Subway Sketch

I have a nice little story I want to share with all of you. It happened yesterday, and I wanted to post it last night while it was still fresh in my mind. But I came home tired from work and fell asleep on the couch in front of the TV during idiot Bush’s State of the Union speech. Didn’t wake up until 1:00 in the morning.

Anyway, I was on the subway going home from work, around 6:20 pm. While sitting on the train I noticed a woman across from me sketching my face! Working in a small spiral pad, she was really going at it. It’s a familiar behavior I’m so used to, as I experience it every day: scribbling and sketching, then looking up, then sketching down on the paper, then looking up at the subject again. Eyeballs fixed and focused. Very distinct behavior that can’t be mistaken for anything else.

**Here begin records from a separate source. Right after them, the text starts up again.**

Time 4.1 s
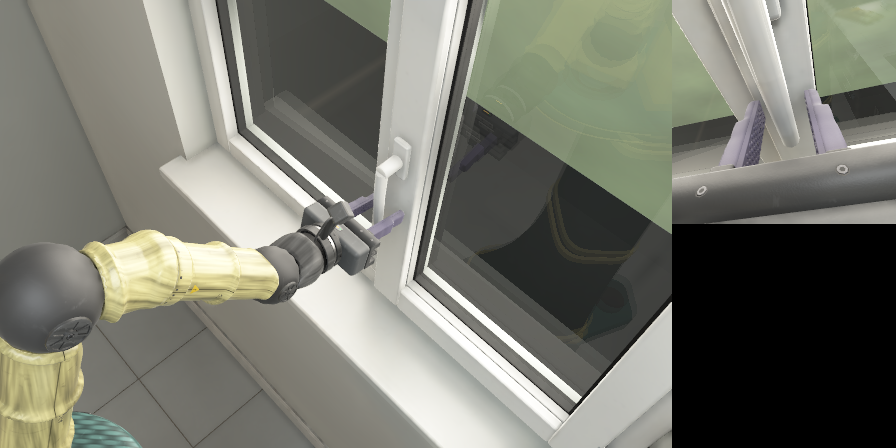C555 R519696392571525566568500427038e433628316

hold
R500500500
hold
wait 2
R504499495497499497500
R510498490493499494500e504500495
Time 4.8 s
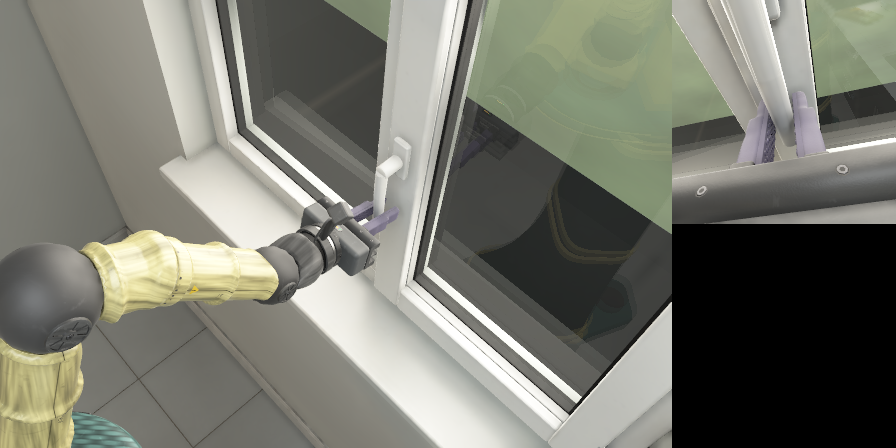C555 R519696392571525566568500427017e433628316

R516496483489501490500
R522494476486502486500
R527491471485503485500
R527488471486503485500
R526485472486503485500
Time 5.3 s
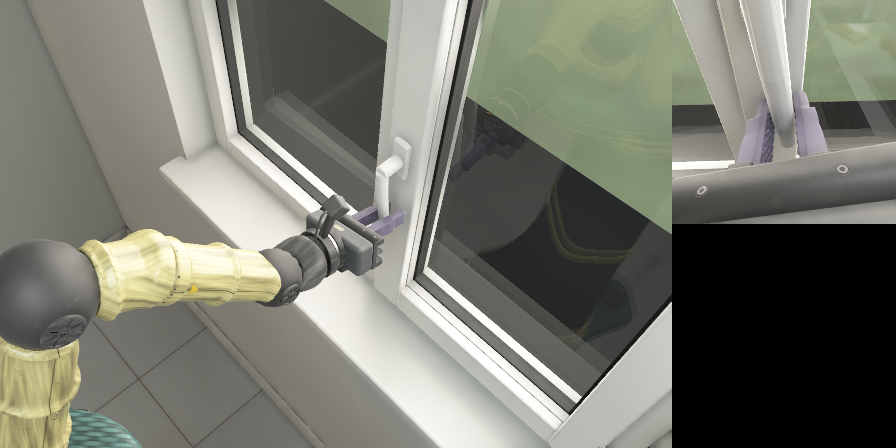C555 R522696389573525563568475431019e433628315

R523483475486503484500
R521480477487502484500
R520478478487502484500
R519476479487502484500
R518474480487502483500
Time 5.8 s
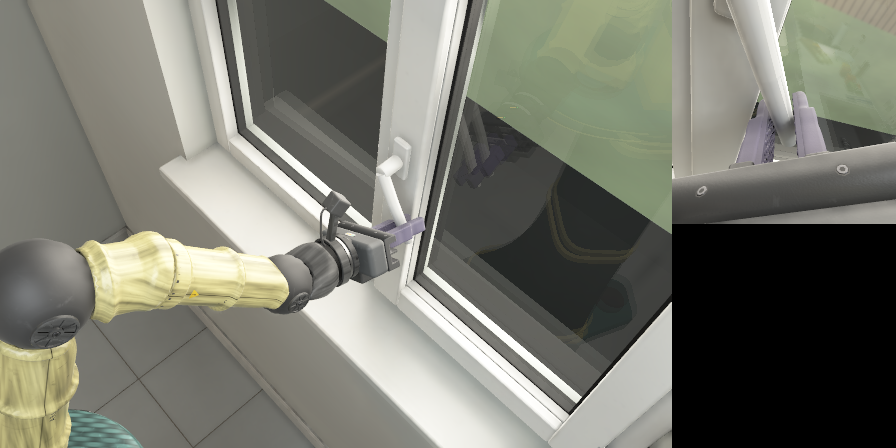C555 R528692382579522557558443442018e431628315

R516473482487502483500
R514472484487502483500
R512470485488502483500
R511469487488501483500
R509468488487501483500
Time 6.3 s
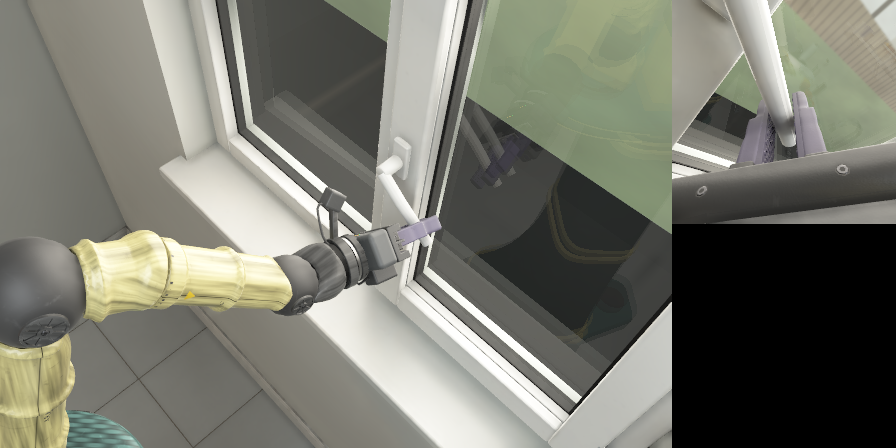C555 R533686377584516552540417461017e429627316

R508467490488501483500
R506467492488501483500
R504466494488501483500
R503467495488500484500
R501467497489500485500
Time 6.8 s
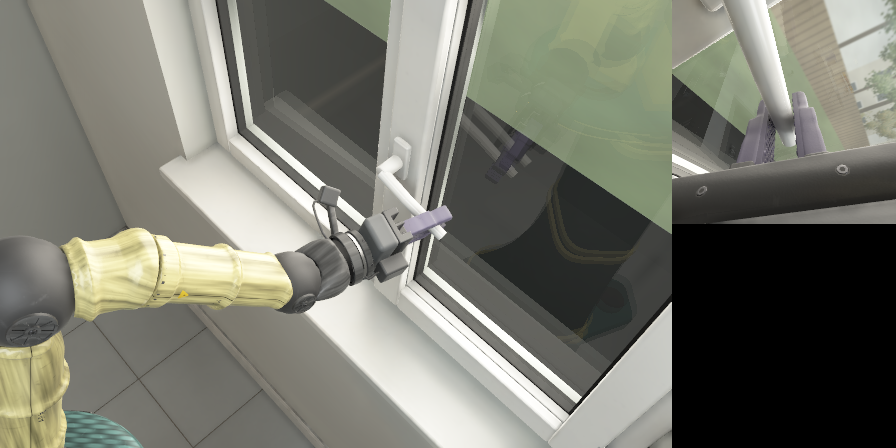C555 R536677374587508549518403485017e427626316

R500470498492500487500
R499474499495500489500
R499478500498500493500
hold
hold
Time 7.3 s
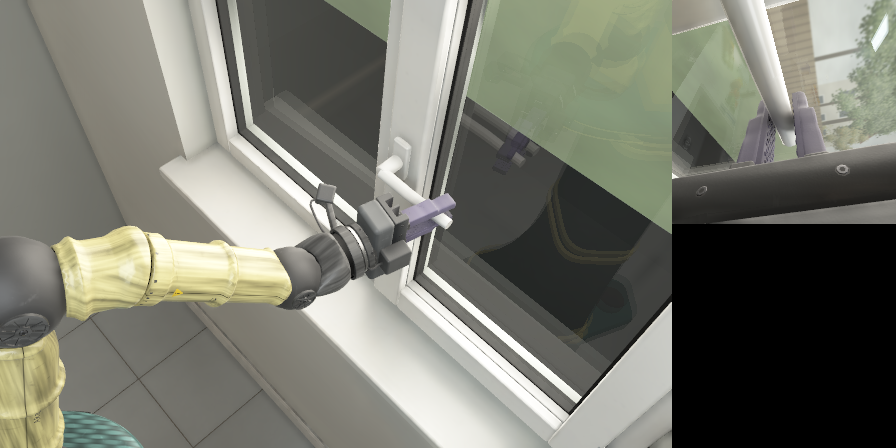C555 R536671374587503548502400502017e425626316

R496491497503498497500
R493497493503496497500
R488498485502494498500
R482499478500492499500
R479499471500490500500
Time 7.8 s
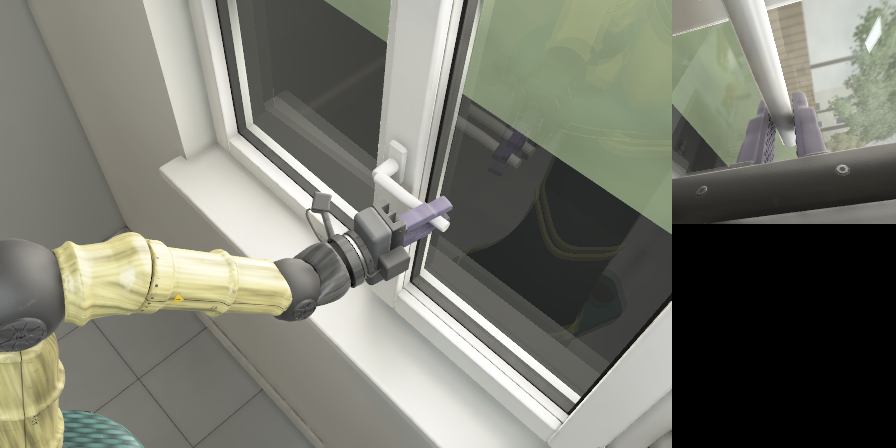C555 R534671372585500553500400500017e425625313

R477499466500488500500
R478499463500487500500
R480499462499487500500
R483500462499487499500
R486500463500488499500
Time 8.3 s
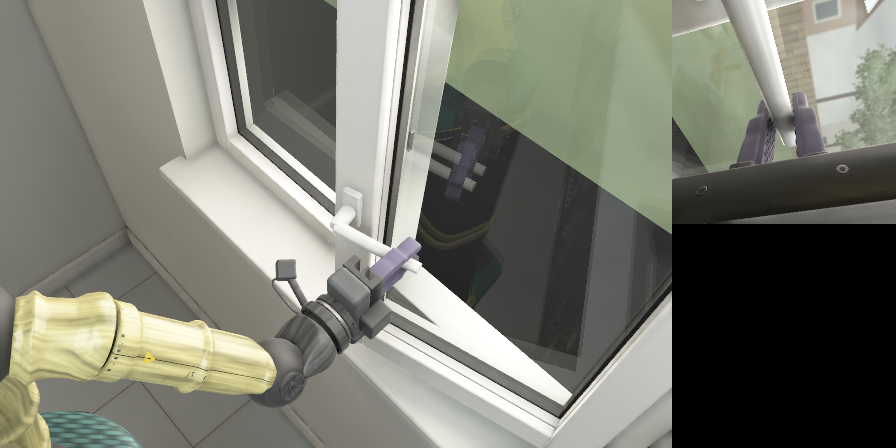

I was so flattered! But I became so aware of it, and my professional instincts started kicking in, that I began to hold my face in one position so as not to throw her off. Didn’t want to ruin her angle. Didn’t even look down to fiddle with my iPod for fear I would mess everything up. I was “posing” for her, for a mere three stops on an uptown C train!

Then it crossed my mind that this woman had no idea she was sketching from a professional art model, who had just come from work at the Studio School a mere 15 minutes prior. Part of me wanted to say something to her. Hell, I was ready to hand her my business card! But then I thought, don’t. It’s tacky, first of all. Plus, maybe that knowledge would have shattered her perception that she was sketching “ordinary” New Yorkers on the subway. If I told her that she was drawing a person who is drawn regularly for a living, maybe that would have tarnished the randomness, the “everydayness” of her spontaneous act? Oh, maybe I’m overanalyzing it. But still, it was such a nice, special moment. And I am both flattered and humbled that she selected me, out of that crowded 3rd car of the subway, to draw. Reminded me a lot of the late Marvin Franklin, for whom the subway riders and homeless of New York were his constant inspiration.

I felt bad when the train pulled into the Penn Station stop. Did she have enough time to capture my face to her satisfaction? Alas. the woman’s sketch was forced to come to an end, as I stood up, flung my bag over my shoulder, and exited the train. Goodbye artist . . . perhaps we’ll see each other again in this big, crowded city . . .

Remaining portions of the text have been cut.